I do see a bunch of notifications in the errs/psad.die file:

Sat Jun 11 18:22:46 2016 psad v2.4.3 pid: 21328 whois alarm at
/usr/sbin/psad line 7397, <$fwdata_fh> line 1275.
Tue Jun 21 12:04:12 2016 psad v2.4.3 pid: 30888 whois alarm at
/usr/sbin/psad line 7397, <$fwdata_fh> line 854.

These also show up in the psad.warn file:

Sat Jun 11 18:22:46 2016 psad v2.4.3 pid: 21328 whois alarm at
/usr/sbin/psad line 7397, <$fwdata_fh> line 1275.
Tue Jun 21 12:04:12 2016 psad v2.4.3 pid: 30888 whois alarm at
/usr/sbin/psad line 7397, <$fwdata_fh> line 854.
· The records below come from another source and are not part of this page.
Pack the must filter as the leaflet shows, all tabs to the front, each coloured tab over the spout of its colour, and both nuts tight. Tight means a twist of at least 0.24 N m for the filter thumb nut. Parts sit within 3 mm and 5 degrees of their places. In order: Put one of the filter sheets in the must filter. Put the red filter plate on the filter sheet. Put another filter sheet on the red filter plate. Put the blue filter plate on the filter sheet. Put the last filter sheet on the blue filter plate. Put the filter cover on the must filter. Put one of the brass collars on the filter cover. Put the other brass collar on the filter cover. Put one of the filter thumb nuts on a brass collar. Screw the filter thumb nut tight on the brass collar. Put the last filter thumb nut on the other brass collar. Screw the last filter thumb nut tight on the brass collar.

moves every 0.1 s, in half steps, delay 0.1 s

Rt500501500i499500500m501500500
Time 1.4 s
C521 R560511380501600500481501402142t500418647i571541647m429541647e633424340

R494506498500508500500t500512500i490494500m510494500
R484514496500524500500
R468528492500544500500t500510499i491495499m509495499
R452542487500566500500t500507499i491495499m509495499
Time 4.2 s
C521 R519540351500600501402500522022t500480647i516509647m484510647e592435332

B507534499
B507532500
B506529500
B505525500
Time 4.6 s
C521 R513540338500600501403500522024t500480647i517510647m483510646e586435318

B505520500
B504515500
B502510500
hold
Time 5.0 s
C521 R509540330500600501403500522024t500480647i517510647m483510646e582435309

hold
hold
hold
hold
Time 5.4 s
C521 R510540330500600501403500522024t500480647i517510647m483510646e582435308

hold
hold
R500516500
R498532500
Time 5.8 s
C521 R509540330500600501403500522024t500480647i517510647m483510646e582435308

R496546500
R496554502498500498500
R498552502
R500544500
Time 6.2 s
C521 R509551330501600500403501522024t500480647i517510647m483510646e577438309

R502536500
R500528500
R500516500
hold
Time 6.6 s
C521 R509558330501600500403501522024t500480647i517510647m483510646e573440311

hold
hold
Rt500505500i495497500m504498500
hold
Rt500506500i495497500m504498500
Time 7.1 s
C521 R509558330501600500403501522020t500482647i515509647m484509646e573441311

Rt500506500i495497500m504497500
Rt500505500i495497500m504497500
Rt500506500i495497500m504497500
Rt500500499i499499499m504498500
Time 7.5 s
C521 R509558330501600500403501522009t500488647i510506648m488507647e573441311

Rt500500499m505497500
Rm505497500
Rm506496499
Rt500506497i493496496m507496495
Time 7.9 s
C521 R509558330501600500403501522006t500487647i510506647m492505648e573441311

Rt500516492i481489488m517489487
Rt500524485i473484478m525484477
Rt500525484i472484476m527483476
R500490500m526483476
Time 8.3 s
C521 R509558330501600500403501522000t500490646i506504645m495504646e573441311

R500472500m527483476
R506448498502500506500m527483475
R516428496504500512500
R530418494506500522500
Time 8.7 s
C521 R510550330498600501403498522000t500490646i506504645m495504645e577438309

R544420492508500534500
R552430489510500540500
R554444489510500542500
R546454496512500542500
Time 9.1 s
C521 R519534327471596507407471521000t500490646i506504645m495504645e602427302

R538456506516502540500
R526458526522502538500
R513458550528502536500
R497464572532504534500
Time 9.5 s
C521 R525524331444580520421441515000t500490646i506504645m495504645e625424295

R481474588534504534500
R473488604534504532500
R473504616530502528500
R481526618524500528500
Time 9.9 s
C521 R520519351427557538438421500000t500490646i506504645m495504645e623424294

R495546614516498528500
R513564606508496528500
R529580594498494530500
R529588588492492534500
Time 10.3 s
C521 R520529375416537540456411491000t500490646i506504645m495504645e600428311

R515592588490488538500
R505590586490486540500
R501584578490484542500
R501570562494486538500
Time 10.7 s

But they don't necessarily correspond to the time/date of the crash. The
attached logfile shows a restart for today, but no message appears in the
warn or die log.

Any clue as to what is wrong? Is this a configuration error? Or am I
encountering some sort of bug?

All my servers are running a completely up-to-date version of Ubuntu 14.04
server LTS:

***@vps:/# lsb_release -a
No LSB modules are available.
Distributor ID: Ubuntu
Description: Ubuntu 14.04.4 LTS
Release: 14.04
Codename: trusty

Any help is very much appreciated!

Regards,
Rinck
Michael Rash
2016-06-28 03:09:44 UTC
Permalink
Post by Rinck Sonnenberg
Hi,
Hello Rinck,
Post by Rinck Sonnenberg
I've been running PSAD on around 20 servers for a while now and lately
PSAD crashes randomly on almost all of these 20 servers. The log file shows
nothing in particular (attached), except for a (re)start.
The crash happens almost daily on any 1 server and the log always shows
the same. The configuration is the exact same on all servers (managed by
puppet). Puppet always restarts the PSAD service on each machine
successfully (no manual intervention required).
However, I would like to understand why it crashes in the first place.
Attached are my config file and answer file used to install PSAD. I'm using
Sat Jun 11 18:22:46 2016 psad v2.4.3 pid: 21328 whois alarm at
/usr/sbin/psad line 7397, <$fwdata_fh> line 1275.
Tue Jun 21 12:04:12 2016 psad v2.4.3 pid: 30888 whois alarm at
/usr/sbin/psad line 7397, <$fwdata_fh> line 854.
Sat Jun 11 18:22:46 2016 psad v2.4.3 pid: 21328 whois alarm at
/usr/sbin/psad line 7397, <$fwdata_fh> line 1275.
Tue Jun 21 12:04:12 2016 psad v2.4.3 pid: 30888 whois alarm at
/usr/sbin/psad line 7397, <$fwdata_fh> line 854.
But they don't necessarily correspond to the time/date of the crash. The
attached logfile shows a restart for today, but no message appears in the
warn or die log.
Any clue as to what is wrong? Is this a configuration error? Or am I
encountering some sort of bug?
This looks to me as though the whols lookups are taking a long time to
complete because the alarms are being triggered. It is conceivable that
with tons of whois processes that are hanging that this is exposing an
issue. By default, psad will cache whois lookup data according to the
WHOIS_LOOKUP_THRESHOLD
variable, but on very busy systems this threshold may be too low.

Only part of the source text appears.